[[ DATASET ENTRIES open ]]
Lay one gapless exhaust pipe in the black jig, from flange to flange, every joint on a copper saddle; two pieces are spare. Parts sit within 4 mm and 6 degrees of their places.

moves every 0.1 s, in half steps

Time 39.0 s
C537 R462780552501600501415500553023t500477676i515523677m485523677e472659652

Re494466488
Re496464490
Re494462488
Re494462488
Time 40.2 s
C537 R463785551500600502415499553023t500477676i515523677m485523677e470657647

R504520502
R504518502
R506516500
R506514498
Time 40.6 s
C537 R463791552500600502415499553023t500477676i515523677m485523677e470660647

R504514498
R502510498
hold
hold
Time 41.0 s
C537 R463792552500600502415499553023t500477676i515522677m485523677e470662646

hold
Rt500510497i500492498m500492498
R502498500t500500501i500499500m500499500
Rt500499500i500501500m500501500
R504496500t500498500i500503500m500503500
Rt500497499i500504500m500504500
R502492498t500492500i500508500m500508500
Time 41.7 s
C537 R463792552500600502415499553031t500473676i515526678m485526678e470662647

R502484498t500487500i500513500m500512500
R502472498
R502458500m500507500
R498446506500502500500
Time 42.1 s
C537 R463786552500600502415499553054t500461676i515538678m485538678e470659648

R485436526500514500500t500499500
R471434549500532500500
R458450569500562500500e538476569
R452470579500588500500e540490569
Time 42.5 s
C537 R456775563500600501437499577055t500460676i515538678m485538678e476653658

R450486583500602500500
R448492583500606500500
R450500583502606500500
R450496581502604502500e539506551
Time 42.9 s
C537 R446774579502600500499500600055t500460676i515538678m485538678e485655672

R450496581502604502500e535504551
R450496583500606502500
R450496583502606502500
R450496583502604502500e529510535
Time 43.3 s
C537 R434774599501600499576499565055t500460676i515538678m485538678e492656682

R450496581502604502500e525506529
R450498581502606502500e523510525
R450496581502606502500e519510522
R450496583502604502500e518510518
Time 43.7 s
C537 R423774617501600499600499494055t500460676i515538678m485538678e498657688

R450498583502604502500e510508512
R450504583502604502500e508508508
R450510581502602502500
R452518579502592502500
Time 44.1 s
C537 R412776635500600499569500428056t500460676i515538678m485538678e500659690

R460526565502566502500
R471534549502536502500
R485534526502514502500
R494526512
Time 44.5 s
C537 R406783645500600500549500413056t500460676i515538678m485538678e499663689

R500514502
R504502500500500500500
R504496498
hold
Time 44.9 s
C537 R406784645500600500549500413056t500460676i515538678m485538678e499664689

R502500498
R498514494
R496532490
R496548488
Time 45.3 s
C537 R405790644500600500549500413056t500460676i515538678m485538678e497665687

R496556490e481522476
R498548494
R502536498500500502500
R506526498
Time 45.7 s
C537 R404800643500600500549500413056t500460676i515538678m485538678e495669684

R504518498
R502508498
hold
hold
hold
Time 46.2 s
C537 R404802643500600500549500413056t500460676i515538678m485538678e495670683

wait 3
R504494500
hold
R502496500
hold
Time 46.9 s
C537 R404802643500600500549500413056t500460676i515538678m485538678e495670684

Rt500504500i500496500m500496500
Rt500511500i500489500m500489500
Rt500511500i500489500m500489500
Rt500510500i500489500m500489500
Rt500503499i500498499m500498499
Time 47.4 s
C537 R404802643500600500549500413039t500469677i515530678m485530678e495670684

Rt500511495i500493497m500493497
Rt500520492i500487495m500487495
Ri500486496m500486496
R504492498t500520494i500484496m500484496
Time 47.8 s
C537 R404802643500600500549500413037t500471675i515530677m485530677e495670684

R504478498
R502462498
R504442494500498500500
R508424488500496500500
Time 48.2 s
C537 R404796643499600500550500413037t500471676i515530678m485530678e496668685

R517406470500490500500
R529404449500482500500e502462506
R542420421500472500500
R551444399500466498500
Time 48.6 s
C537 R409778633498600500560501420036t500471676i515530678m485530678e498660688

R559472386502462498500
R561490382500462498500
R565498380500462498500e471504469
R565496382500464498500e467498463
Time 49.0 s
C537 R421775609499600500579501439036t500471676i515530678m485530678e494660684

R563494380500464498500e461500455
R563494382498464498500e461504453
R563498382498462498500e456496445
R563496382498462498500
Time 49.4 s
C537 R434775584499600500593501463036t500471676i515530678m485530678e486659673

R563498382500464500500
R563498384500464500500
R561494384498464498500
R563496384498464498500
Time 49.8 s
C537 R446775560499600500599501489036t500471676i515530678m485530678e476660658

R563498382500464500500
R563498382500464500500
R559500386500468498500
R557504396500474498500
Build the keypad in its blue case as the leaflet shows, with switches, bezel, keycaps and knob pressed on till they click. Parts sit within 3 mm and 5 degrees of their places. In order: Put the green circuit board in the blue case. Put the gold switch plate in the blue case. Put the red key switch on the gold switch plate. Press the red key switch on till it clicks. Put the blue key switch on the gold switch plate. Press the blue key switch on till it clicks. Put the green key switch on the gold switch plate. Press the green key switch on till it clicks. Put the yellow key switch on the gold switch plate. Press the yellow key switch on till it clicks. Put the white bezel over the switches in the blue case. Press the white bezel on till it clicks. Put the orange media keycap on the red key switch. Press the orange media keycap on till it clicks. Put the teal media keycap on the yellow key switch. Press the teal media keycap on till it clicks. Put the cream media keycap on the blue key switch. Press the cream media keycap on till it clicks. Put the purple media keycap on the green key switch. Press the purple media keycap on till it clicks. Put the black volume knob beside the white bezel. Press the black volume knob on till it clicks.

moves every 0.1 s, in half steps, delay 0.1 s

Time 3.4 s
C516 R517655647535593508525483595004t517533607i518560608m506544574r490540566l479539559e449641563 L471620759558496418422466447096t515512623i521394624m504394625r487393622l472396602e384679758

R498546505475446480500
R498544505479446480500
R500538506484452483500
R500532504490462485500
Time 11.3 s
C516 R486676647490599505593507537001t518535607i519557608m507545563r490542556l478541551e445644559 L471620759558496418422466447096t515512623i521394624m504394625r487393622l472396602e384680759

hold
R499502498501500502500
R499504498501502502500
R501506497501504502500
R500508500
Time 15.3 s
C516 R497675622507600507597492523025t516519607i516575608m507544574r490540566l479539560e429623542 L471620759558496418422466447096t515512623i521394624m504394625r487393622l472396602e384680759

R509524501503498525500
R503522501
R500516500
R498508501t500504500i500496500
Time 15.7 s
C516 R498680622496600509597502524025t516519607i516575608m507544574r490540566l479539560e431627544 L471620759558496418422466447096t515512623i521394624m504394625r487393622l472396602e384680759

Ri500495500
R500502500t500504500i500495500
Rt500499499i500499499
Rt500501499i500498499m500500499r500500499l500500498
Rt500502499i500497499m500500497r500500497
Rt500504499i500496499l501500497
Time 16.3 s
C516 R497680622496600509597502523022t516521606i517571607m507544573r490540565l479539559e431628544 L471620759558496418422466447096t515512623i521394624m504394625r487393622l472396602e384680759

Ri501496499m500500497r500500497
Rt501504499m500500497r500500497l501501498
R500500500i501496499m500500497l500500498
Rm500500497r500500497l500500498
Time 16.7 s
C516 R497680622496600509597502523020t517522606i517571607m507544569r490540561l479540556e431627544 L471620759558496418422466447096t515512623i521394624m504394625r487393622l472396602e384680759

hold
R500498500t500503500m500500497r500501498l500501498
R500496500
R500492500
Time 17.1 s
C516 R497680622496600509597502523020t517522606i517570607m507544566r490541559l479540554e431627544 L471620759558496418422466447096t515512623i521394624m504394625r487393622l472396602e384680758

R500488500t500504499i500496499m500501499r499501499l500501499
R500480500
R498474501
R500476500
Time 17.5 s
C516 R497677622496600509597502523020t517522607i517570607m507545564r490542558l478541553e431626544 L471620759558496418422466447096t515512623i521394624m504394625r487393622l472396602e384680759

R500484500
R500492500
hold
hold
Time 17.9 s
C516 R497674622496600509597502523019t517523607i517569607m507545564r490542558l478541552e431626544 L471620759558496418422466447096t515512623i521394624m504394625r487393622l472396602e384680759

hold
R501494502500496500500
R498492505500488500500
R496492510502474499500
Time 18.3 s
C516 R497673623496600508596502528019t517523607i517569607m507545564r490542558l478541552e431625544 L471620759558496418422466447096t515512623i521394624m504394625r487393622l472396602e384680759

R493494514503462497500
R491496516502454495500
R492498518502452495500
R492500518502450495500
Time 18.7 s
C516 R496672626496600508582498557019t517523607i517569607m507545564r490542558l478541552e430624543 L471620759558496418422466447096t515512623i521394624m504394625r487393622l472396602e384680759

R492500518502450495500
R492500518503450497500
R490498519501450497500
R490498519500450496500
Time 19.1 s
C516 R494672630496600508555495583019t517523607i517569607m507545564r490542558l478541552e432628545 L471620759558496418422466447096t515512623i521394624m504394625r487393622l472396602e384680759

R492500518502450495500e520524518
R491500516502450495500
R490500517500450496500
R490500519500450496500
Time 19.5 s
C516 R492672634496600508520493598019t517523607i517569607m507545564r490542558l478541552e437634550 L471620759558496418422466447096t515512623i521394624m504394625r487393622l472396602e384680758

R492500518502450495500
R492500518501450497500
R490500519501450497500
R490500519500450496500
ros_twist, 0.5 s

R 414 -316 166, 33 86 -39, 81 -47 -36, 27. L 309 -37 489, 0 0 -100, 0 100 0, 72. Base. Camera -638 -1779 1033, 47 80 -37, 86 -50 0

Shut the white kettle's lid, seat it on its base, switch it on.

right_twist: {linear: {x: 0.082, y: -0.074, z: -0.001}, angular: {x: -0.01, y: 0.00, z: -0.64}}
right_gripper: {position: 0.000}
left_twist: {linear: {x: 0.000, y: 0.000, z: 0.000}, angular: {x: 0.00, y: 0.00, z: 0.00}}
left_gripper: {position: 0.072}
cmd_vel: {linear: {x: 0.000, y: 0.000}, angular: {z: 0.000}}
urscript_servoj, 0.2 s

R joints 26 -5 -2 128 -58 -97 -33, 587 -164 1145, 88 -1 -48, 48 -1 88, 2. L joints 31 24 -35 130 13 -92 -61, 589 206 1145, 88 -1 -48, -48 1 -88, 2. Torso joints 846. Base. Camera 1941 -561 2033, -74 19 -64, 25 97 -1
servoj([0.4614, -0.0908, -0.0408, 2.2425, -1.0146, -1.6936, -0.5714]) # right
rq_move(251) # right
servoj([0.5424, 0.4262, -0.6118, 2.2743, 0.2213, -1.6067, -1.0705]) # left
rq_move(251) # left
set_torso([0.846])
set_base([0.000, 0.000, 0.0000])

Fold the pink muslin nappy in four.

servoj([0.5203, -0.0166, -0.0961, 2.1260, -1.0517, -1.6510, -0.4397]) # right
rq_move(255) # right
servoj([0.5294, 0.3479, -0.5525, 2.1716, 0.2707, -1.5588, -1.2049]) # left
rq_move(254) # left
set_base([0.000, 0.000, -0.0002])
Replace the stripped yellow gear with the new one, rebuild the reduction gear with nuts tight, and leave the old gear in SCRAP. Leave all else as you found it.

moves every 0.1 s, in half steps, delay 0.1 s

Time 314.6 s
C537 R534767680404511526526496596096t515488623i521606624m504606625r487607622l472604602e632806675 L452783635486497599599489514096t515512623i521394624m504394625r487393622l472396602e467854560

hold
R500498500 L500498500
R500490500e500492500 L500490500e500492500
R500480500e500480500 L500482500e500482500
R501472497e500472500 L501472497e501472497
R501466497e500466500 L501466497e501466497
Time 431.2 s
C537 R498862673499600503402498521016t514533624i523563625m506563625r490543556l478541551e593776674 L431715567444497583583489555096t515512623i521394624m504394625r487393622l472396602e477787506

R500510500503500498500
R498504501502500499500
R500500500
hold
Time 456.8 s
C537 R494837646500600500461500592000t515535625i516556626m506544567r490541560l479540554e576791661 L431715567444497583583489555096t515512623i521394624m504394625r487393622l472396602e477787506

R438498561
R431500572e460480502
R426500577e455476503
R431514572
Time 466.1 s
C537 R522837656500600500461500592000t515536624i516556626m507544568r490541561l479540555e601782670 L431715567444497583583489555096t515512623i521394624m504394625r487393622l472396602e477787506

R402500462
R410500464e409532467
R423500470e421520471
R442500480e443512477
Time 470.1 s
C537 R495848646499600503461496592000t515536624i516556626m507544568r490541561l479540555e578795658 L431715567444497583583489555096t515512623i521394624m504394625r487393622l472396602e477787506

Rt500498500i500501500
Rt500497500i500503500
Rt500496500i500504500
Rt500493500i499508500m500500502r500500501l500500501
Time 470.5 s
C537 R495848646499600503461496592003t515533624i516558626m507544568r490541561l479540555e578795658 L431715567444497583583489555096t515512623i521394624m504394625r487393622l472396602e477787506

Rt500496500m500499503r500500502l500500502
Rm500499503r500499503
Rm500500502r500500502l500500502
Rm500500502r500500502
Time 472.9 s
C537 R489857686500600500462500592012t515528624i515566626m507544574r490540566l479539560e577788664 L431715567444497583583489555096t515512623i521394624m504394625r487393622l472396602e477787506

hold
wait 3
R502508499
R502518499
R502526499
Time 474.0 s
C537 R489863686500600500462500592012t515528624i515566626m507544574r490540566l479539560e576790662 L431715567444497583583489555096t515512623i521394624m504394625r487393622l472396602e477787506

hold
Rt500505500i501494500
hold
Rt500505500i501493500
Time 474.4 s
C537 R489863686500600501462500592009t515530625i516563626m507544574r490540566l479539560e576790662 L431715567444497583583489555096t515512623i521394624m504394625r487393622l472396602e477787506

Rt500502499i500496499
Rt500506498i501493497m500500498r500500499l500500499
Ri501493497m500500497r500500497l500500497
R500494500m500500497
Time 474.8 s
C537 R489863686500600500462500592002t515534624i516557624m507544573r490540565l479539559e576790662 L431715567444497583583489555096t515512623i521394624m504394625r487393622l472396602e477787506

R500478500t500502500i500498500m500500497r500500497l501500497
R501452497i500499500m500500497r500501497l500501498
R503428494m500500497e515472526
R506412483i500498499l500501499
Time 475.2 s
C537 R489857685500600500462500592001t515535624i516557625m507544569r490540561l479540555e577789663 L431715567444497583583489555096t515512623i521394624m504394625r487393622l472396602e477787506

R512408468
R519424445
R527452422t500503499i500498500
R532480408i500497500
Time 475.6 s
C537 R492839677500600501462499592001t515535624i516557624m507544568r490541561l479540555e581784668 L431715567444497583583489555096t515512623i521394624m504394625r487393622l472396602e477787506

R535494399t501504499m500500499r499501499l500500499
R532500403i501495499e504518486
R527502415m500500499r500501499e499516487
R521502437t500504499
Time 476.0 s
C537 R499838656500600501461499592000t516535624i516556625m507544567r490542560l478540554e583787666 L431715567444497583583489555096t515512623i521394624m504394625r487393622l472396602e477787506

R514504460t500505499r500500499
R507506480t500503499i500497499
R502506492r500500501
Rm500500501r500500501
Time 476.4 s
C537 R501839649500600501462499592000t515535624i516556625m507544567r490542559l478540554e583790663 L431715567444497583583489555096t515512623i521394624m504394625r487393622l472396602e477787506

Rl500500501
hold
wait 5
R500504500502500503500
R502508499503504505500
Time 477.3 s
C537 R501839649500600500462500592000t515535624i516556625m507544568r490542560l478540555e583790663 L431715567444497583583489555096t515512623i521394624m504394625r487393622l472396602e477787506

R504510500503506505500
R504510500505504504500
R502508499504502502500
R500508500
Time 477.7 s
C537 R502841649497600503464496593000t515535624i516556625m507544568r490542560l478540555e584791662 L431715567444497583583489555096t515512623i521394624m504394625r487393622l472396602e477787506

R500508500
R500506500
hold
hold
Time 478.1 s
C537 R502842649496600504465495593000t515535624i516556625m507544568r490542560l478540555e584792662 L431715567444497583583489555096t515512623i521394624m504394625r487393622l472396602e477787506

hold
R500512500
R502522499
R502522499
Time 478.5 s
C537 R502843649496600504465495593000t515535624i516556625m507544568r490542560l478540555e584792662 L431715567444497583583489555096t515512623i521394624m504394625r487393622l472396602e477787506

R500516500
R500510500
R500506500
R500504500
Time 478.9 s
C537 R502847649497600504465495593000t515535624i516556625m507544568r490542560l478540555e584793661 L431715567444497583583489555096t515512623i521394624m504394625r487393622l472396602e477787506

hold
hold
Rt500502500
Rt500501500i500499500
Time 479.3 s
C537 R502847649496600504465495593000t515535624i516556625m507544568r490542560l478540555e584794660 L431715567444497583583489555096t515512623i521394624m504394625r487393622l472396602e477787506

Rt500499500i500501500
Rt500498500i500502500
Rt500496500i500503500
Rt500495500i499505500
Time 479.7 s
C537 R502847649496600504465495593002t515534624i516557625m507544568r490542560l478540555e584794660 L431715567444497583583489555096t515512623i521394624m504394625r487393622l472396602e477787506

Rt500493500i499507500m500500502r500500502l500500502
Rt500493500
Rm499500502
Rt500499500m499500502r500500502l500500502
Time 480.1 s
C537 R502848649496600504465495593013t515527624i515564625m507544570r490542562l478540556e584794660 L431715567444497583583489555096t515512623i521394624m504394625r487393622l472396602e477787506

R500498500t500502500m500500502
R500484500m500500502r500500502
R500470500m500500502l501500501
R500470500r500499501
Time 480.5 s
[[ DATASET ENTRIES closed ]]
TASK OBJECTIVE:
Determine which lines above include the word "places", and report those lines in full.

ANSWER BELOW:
Lay one gapless exhaust pipe in the black jig, from flange to flange, every joint on a copper saddle; two pieces are spare. Parts sit within 4 mm and 6 degrees of their places.
Build the keypad in its blue case as the leaflet shows, with switches, bezel, keycaps and knob pressed on till they click. Parts sit within 3 mm and 5 degrees of their places. In order: Put the green circuit board in the blue case. Put the gold switch plate in the blue case. Put the red key switch on the gold switch plate. Press the red key switch on till it clicks. Put the blue key switch on the gold switch plate. Press the blue key switch on till it clicks. Put the green key switch on the gold switch plate. Press the green key switch on till it clicks. Put the yellow key switch on the gold switch plate. Press the yellow key switch on till it clicks. Put the white bezel over the switches in the blue case. Press the white bezel on till it clicks. Put the orange media keycap on the red key switch. Press the orange media keycap on till it clicks. Put the teal media keycap on the yellow key switch. Press the teal media keycap on till it clicks. Put the cream media keycap on the blue key switch. Press the cream media keycap on till it clicks. Put the purple media keycap on the green key switch. Press the purple media keycap on till it clicks. Put the black volume knob beside the white bezel. Press the black volume knob on till it clicks.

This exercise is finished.